SoBig Encore Not Likely, Say Experts

 
 
By Dennis Fisher  |  Posted 2003-08-27 Print this article Print
 
 
 
 
 
 
 

Anti-virus experts downplay recent claims that there is a second hidden cache of data in the worm's code that directs infected computers to contact a group of mail and name servers owned by an AOL Time Warner subsidiary.

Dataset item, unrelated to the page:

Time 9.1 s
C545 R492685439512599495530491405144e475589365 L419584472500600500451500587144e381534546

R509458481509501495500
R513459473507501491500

Anti-virus experts are downplaying recent claims that there is a second hidden cache of data in the SoBig worms code that directs infected computers to contact a group of seven mail and name servers owned by an AOL Time Warner Inc. subsidiary. Officials at BitDefender, a unit of Softwin SRL in Bucharest, Romania, said on Tuesday that they had found a second set of encrypted server addresses in the code of the eminently annoying SoBig.F worm. All of the server names appear to belong to Time Warner Telecom Inc. "The code is quite straightforward and accurately indicates that the virus asks for information at this address, waits for the answer and than runs the downloaded file on the infected host," said Mihai Chiriac, a virus researcher at BitDefender. "As for the moment, there is no information at any of these addresses; we cant predict the codes effects."
BitDefenders claims come less than a week after a similar warning from several anti-virus companies touched off fears that the hundreds of thousands of SoBig-infected machines would all contact one of 20 PCs whose IP addresses were hidden in the worms code. Once connected to one of the PCs, the infected machines would download an unknown file and experts worried the action could be the precursor to a large-scale secondary attack.

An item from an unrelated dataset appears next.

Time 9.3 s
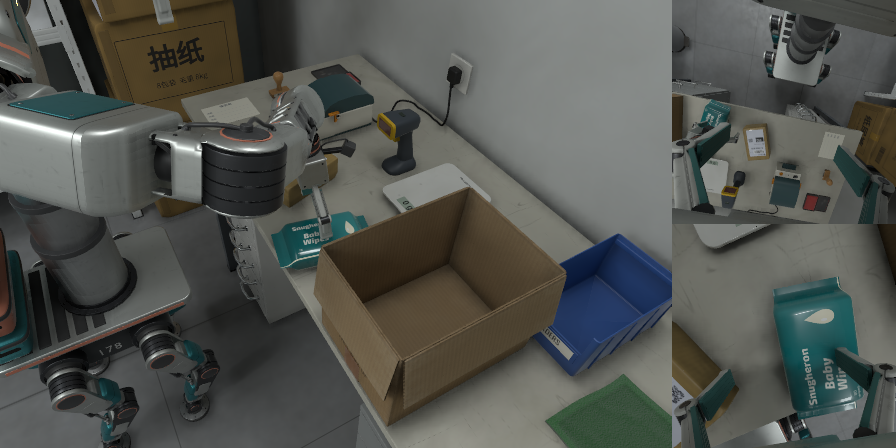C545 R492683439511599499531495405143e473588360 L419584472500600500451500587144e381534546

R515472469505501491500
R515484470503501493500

But security specialists were able to locate and take down most of the 20 PCs before the hour at which the infected computers were supposed to begin their downloads. Despite the revelation of the additional server names in the worms instructions, anti-virus experts say there is little reason to get worked up. Ian Hameroff, eTrust security strategist at Computer Associates International Inc., in Islandia, N.Y., said the discovery of the server names is "nothing special" and does not constitute a "hidden treasure trove." Specialists in CAs anti-virus lab said the server names could simply be part of SoBig.Fs e-mail spreading routine. Time Warner Telecom, based in Littleton, Colo., is a provider of broadband optical networks for enterprises.